ベトナムEC市場が25億ドル突破、成長と課題が交錯
ベトナム商工省の報告によれば、2024年のベトナム電子商取引(EC)市場は前年より20%増加し、規模は25億ドルを超えた。これはGoogleなどが予測していた22億ドルを上回り、東南アジアではインドネシア、タイに次ぐ第3位となる。主要5大ECプラットフォーム(Shopee、Lazada、TikTok Shop、Tiki、Sendo)の取扱高は127億ドルで、国内小売売上高の6.5%を占めた。
2025年第1四半期には、Shopeeが市場シェア64%で売上高59兆ドンを記録し、前年比25%増を達成。一方でTikTok Shopは売上32兆ドンでシェアを大きく伸ばし、前年比2倍の成長となった。Lazadaは業績が低迷し、売上は3兆ドンで47%減となった。
一方、米国によるベトナム製品への46%の報復関税は、輸出企業に深刻な影響を与える懸念がある。ベトナム政府はこの施行の45日間延期を要請している。税制変更に加え、EC事業者は手数料調整、プロモーションの削減、違反店舗の取り締まりなど、運営上の変更も求められており、市場競争は激化している。

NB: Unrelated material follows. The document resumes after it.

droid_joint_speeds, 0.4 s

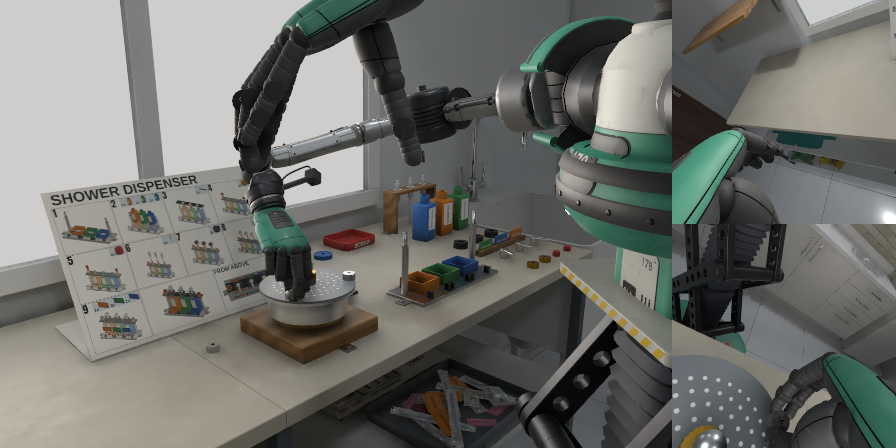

こうした状況下で、企業は消費者動向と市場変化を敏感に察知し、柔軟な価格戦略、商品最適化、マルチチャネル展開によるリスク分散、カスタマーサービスの向上が求められる。また、AIなどのテクノロジーを活用した個別提案や物流の最適化も競争力強化に直結する。2025年のEC市場は45億ドルに達するとの見通しがあり、今後の成長を左右するのは対応力と技術投資である。